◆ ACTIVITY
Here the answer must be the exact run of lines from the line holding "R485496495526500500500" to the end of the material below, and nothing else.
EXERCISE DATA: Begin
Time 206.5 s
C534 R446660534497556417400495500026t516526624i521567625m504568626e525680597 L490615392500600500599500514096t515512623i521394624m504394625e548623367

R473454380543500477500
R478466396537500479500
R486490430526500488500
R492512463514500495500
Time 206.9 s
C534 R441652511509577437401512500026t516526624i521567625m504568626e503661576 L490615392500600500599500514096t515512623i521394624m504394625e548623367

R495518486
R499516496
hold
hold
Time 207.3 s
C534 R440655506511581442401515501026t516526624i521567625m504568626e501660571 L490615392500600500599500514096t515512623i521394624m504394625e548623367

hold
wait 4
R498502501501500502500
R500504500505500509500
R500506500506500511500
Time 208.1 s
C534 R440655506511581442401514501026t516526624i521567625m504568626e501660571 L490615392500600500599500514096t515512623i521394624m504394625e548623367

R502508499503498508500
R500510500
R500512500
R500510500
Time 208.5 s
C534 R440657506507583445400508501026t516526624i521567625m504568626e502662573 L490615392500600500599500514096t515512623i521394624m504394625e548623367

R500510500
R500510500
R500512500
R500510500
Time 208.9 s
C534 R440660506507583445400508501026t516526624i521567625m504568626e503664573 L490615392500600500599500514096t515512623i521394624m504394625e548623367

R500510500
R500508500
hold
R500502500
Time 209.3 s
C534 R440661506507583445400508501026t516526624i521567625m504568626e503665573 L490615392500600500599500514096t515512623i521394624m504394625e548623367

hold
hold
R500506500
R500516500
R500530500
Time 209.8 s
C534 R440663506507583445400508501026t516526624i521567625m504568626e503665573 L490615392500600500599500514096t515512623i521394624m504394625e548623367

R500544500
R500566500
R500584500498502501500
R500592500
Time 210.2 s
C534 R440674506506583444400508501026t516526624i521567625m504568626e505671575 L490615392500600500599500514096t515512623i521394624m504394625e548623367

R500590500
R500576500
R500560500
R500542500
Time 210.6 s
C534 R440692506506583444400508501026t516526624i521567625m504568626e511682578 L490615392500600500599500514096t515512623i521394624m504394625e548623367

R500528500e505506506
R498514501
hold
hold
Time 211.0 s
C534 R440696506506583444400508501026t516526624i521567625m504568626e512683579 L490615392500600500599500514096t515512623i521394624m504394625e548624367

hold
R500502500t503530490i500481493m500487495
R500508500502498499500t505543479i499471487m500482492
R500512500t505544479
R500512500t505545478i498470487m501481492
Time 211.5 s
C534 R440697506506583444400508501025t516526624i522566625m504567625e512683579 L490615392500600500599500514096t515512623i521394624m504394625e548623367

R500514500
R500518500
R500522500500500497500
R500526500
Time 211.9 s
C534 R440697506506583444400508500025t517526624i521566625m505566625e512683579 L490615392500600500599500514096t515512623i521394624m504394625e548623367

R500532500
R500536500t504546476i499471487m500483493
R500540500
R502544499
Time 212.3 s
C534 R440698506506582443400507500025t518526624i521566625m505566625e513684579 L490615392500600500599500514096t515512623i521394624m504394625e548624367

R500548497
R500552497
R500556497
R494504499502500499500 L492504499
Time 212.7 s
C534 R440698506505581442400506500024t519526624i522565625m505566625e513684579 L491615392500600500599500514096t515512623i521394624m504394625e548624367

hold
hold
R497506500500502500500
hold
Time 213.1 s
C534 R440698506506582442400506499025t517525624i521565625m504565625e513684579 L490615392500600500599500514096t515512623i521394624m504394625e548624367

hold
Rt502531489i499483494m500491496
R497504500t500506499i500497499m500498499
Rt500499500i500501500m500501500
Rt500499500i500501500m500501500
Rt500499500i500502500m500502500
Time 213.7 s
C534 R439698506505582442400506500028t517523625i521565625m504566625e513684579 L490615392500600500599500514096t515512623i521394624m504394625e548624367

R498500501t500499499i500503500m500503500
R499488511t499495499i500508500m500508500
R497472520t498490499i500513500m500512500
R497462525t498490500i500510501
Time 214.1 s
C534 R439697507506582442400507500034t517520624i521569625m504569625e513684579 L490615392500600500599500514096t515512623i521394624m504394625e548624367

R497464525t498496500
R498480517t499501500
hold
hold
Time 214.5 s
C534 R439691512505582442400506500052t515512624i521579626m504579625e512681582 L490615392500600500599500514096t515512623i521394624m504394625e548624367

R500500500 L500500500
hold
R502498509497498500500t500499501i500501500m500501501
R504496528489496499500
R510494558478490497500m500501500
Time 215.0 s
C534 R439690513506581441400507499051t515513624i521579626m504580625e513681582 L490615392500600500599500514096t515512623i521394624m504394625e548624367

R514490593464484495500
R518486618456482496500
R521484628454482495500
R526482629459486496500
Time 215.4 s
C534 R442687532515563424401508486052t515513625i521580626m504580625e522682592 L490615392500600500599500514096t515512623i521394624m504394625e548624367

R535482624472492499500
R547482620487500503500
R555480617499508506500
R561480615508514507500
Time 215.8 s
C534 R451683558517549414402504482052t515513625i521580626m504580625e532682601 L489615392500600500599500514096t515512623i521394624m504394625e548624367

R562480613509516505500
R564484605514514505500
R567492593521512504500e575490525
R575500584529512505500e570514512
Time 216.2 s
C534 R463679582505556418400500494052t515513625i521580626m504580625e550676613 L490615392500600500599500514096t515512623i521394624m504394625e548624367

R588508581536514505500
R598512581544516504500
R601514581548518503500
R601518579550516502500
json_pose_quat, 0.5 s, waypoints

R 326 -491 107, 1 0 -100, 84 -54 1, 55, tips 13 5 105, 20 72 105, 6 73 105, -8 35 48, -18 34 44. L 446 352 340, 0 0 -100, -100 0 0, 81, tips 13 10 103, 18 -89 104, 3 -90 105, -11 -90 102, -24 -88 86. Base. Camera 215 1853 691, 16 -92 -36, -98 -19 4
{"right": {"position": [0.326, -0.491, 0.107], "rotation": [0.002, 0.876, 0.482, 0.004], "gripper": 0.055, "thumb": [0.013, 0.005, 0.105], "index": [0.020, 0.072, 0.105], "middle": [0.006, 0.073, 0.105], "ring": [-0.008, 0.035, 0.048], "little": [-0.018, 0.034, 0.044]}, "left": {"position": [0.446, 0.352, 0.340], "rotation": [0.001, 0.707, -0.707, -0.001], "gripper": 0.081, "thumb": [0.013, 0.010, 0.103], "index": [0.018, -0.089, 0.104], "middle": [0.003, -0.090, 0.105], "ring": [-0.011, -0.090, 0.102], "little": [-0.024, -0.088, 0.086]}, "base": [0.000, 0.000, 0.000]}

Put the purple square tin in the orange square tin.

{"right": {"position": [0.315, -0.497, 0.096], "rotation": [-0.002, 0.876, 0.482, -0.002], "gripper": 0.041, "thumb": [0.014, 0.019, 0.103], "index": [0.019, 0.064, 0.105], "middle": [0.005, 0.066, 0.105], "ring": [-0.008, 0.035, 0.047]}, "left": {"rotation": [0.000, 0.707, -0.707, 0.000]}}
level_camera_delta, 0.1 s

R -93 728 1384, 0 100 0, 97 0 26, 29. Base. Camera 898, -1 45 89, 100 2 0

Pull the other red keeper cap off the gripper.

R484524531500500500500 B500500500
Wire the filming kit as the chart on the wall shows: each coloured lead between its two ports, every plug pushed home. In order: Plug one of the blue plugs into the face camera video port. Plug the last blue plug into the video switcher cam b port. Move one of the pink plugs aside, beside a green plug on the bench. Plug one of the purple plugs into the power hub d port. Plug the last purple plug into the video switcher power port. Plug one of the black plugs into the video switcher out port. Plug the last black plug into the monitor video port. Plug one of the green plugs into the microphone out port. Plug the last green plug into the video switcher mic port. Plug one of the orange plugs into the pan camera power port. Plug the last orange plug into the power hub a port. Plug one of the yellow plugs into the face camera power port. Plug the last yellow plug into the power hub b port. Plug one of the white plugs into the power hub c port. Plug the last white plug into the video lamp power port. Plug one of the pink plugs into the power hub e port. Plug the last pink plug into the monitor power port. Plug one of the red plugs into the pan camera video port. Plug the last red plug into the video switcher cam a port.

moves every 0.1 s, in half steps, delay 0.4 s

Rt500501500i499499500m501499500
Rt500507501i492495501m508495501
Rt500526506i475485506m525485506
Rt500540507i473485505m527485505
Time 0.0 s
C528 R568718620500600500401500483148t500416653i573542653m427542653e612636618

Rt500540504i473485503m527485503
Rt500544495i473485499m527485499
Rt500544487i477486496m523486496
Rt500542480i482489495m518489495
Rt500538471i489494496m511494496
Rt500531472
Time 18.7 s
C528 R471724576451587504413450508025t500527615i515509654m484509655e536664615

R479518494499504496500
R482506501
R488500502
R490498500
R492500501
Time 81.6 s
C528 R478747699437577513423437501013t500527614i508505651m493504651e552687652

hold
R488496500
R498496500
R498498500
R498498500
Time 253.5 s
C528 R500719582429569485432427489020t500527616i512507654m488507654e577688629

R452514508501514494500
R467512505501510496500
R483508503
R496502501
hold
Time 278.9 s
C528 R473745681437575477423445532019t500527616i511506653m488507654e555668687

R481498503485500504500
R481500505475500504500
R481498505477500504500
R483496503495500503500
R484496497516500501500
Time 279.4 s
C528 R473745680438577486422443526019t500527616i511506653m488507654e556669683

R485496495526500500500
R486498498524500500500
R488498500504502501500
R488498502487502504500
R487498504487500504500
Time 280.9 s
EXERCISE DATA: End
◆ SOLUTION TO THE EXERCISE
R485496495526500500500
R486498498524500500500
R488498500504502501500
R488498502487502504500
R487498504487500504500
Time 280.9 s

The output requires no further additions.